The impulse response of the system can be created using the \verb|impulse()| function. Given that the initial value theorem shown in equation \ref{eqn:init-val-thm}, we can calculate h(0). Evaluating the limit gives an initial value of $h(0) = 0$. This reflects the plot of the impulse response. In a similar manner, the final value theorem, as seen in \ref{eqn:fin-val-thm}, also invokes a limit to evaluate the impulse response at an extreme input, in this case, $t = \infty$. Through this theorem, we can calculate the steady-state value of $h(t)$. When $s$ goes to 0, only constants remain, and value goes to $3 \over 25$ in the limit. The plot of the impulse response is again in agreement with predictions, with the plot levelling off at a value approaching 0.12.

\begin{figure}[h]
    \caption{The impulse response of $H(s)$}
    \includegraphics[width=0.48\textwidth]{ImpulseResponse.png}
    \label{fig:impulse-response}
\end{figure}

\begin{equation}
    h(0) = \lim_{s \to \infty} sH(s)
    \label{eqn:init-val-thm}
\end{equation}

\begin{equation}
    \lim_{t \to \infty} h(t) = \lim_{s \to 0} sH(s)
    \label{eqn:fin-val-thm}
\end{equation}

The next step includes using an inverse Laplace function in order to find the impulse response of the system. This was accomplished with the \verb|ilaplace()| function. By applying this function to the system, $H(s)$, the impulse response was found to be $h(t)$, shown below.

$$h(t) = u(t)\left[{123 \over 1025} - {2 \over 41}e^{-t} + {122 \over 1025}\sin(5t)e^{-5t} - {73 \over 1025}\cos(5t)e^{-5t}\right]$$

\subsection{Impulse Response-Based System Analysis}
In this part, the LTI system with the impulse response, $h(t)$ (shown below) was used for analysis. For an linear, time-invariant system, if the impulse response is causal---that is for all inputs where $t<0$, the value is 0---then the entire system is said to be causal---that is no output depends on future inputs.

$$h(t) = u(t) - u(t-1)$$

In this case, since the value of $h(t)$ is 0 for all $t < 0$, the LTI system it is the impulse response of is said to be causal.

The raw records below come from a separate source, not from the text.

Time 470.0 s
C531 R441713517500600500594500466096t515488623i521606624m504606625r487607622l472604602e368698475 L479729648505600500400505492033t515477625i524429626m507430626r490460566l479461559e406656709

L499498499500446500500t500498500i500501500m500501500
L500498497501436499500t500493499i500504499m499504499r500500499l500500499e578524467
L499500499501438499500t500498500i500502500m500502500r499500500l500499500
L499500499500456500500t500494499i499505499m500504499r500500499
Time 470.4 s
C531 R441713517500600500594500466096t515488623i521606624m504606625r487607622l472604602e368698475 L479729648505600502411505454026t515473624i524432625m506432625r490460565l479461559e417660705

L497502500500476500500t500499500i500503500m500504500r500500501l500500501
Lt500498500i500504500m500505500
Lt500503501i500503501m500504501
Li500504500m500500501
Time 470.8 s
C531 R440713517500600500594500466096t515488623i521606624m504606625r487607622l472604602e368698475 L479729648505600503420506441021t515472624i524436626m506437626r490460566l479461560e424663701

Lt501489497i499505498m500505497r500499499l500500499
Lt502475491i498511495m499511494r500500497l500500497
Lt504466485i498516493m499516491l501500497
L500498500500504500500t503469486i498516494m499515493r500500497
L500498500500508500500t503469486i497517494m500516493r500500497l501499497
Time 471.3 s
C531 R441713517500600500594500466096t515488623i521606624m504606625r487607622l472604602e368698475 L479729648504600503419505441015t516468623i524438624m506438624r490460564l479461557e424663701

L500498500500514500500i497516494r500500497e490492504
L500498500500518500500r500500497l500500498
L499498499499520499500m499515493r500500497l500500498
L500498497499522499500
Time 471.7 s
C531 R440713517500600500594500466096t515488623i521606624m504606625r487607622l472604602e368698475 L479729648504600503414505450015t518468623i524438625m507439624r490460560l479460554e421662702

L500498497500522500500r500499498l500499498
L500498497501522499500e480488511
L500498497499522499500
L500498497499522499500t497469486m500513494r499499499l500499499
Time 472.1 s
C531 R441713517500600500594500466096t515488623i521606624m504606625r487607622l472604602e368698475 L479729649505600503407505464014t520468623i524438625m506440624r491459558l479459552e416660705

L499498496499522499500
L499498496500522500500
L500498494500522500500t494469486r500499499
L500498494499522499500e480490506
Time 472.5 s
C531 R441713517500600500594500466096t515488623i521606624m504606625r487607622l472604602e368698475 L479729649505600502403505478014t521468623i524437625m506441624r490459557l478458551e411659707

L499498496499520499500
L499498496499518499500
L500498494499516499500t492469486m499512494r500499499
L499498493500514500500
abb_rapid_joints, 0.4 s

For the system with impulse response, $h(t)$, to be considered BIBO stable, the area under the impulse response curve must be bounded. The rigorous definition for BIBO stability is seen in equation, \ref{eqn:LTI-BIBO}. Since the integral can be simplified as a finite area of a rectangle under the difference of two unit steps, the system was determined to be BIBO stable.

\begin{equation}
    \int\limits_{-\infty}^{\infty} |h(t)|dt < \infty
    \label{eqn:LTI-BIBO}
\end{equation}

To find the response of an arbitrary signal, $x(t)$, into an LTI system, it is simply the convolution of the impulse response with the signal. This can be done by evaluating the integral described by equation \ref{eqn:convolution-impulse}.

\begin{equation}
    y(t) = x(t)*h(t) = \int x(\tau) h(t - \tau)d\tau
    \label{eqn:convolution-impulse}
\end{equation}

Given this process to arrive at the response of an arbitrary signal, we can determine the response of the signal, $x(t)$, shown below.

$$x(t) = e^{-2t}u(t)$$


\subsection{Laplace Transforms and Inverse Laplace Transforms}
This part consisted of evaluating the Laplace transform of a real exponential modulated by a cosine. The signal and its Laplace transform are seen below.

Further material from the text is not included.